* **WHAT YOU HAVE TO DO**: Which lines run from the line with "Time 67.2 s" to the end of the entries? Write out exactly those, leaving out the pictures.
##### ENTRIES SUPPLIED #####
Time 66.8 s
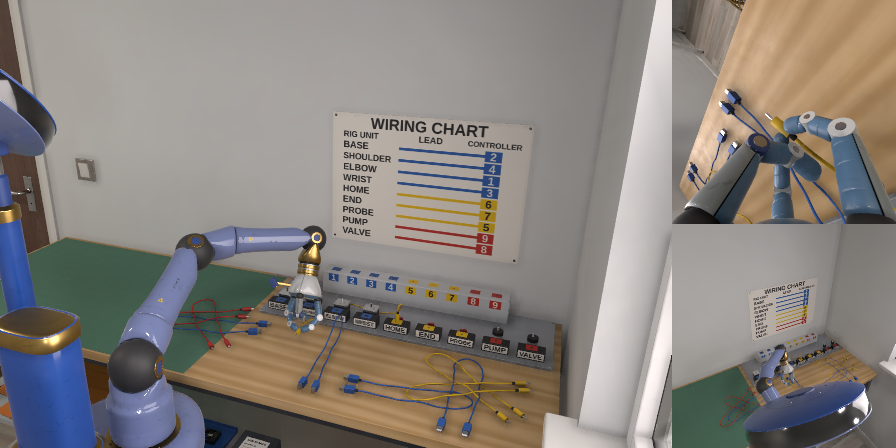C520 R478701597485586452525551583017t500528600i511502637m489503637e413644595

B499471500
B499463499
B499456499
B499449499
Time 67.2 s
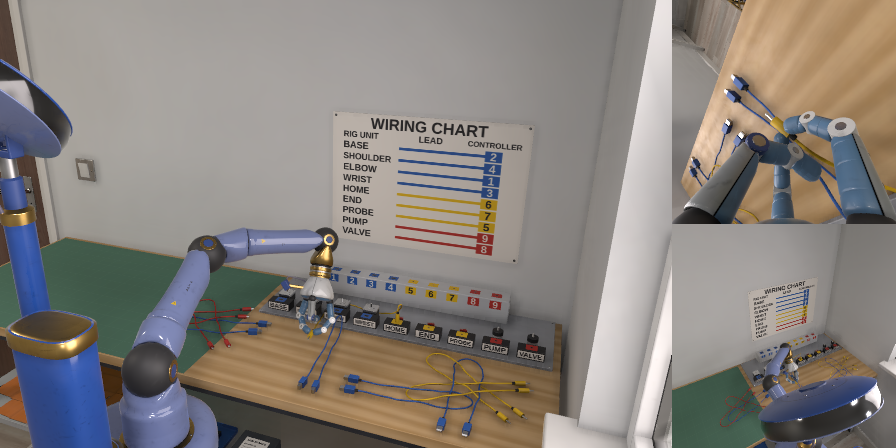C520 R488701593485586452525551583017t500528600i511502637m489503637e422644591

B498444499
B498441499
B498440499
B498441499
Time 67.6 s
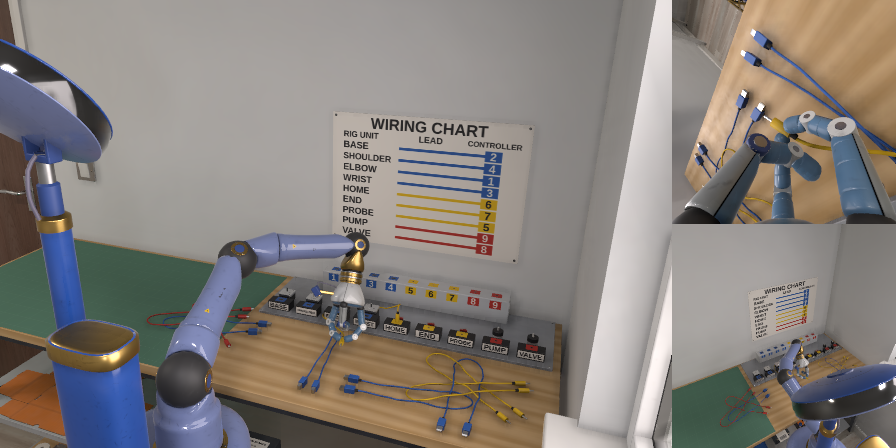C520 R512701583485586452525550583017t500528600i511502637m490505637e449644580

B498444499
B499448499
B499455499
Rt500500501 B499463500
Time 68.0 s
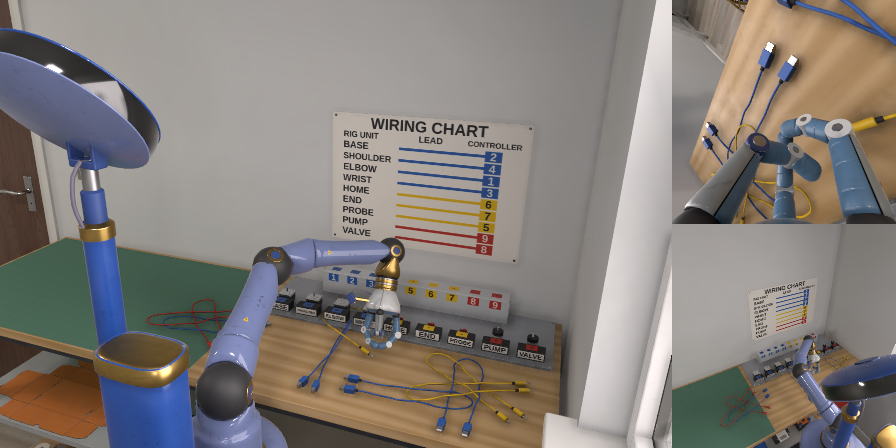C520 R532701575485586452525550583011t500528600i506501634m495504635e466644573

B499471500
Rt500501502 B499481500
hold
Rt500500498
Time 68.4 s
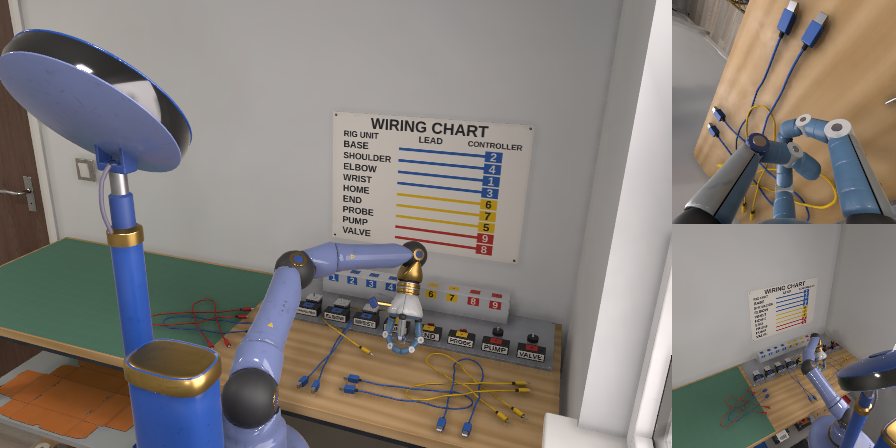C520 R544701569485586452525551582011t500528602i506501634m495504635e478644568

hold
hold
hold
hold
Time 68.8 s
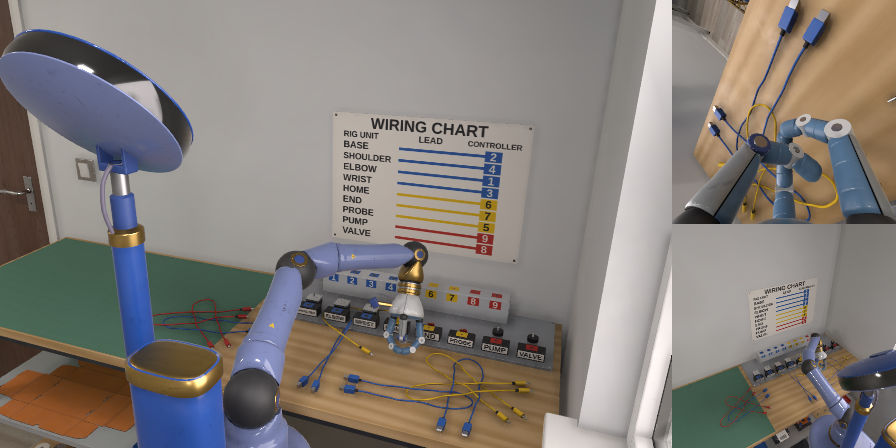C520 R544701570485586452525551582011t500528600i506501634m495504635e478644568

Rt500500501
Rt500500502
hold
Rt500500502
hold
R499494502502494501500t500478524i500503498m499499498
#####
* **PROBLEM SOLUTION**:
Time 67.2 s
C520 R488701593485586452525551583017t500528600i511502637m489503637e422644591

B498444499
B498441499
B498440499
B498441499
Time 67.6 s
C520 R512701583485586452525550583017t500528600i511502637m490505637e449644580

B498444499
B499448499
B499455499
Rt500500501 B499463500
Time 68.0 s
C520 R532701575485586452525550583011t500528600i506501634m495504635e466644573

B499471500
Rt500501502 B499481500
hold
Rt500500498
Time 68.4 s
C520 R544701569485586452525551582011t500528602i506501634m495504635e478644568

hold
hold
hold
hold
Time 68.8 s
C520 R544701570485586452525551582011t500528600i506501634m495504635e478644568

Rt500500501
Rt500500502
hold
Rt500500502
hold
R499494502502494501500t500478524i500503498m499499498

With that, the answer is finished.